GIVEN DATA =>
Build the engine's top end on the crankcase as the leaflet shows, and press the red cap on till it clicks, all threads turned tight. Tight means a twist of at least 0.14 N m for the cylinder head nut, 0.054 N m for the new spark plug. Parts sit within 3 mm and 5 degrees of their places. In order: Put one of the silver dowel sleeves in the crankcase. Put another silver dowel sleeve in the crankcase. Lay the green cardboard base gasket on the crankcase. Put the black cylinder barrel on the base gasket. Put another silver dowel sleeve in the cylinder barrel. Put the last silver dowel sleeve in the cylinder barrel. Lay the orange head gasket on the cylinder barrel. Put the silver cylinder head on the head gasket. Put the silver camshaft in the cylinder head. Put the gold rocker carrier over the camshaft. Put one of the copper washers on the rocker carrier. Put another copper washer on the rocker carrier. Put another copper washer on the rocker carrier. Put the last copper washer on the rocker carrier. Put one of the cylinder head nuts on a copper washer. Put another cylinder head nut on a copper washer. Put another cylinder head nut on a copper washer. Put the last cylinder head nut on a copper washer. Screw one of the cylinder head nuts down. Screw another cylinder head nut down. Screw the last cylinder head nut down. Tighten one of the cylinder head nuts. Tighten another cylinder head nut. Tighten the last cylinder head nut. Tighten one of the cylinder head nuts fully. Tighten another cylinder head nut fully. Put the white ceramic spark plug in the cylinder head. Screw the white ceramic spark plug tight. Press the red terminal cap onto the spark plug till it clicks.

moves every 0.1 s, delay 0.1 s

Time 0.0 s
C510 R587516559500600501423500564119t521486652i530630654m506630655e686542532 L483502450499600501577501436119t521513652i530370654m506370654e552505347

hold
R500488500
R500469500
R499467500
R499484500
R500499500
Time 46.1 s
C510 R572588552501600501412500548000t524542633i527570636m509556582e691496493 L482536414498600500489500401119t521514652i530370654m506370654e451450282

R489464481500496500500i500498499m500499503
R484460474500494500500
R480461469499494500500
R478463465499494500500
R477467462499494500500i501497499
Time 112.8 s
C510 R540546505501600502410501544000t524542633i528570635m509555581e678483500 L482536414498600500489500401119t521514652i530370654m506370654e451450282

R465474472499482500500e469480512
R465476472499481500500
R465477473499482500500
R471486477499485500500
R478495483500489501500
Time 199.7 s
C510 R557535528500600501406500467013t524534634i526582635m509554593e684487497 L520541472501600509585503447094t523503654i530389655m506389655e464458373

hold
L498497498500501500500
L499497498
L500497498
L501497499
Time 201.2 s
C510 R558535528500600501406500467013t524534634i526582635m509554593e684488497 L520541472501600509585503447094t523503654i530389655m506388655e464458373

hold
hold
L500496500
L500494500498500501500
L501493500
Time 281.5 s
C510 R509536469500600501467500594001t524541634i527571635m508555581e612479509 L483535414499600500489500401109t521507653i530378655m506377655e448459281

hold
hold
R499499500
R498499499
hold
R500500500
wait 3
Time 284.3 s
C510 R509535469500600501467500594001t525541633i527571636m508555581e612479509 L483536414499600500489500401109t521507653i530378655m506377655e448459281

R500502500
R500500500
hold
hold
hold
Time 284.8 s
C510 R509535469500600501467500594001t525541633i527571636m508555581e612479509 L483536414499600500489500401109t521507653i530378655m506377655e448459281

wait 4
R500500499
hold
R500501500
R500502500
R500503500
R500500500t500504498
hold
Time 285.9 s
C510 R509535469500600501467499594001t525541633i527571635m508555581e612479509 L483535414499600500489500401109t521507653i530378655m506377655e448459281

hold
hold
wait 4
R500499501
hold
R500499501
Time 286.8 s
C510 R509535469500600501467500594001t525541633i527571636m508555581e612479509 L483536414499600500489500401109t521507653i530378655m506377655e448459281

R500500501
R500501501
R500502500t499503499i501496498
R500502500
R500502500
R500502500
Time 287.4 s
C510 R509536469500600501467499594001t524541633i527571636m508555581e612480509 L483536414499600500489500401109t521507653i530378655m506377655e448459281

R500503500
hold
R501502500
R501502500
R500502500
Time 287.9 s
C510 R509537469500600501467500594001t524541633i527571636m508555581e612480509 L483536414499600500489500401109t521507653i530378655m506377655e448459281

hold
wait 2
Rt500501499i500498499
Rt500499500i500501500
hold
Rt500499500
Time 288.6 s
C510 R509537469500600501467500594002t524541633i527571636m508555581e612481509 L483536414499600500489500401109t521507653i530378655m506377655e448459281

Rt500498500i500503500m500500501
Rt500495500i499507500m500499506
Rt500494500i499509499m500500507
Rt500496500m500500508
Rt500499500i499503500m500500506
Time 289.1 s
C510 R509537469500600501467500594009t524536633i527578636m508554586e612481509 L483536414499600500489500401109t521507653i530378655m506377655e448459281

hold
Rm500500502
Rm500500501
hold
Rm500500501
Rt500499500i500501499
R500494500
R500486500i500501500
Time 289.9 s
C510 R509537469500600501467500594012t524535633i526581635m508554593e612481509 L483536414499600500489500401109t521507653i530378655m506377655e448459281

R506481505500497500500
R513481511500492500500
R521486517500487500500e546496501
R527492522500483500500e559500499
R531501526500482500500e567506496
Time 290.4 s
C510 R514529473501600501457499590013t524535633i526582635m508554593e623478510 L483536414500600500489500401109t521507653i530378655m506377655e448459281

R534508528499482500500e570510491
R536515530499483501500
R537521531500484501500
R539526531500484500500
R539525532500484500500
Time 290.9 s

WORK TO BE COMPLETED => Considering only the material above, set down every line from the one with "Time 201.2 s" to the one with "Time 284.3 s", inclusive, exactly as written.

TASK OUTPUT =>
Time 201.2 s
C510 R558535528500600501406500467013t524534634i526582635m509554593e684488497 L520541472501600509585503447094t523503654i530389655m506388655e464458373

hold
hold
L500496500
L500494500498500501500
L501493500
Time 281.5 s
C510 R509536469500600501467500594001t524541634i527571635m508555581e612479509 L483535414499600500489500401109t521507653i530378655m506377655e448459281

hold
hold
R499499500
R498499499
hold
R500500500
wait 3
Time 284.3 s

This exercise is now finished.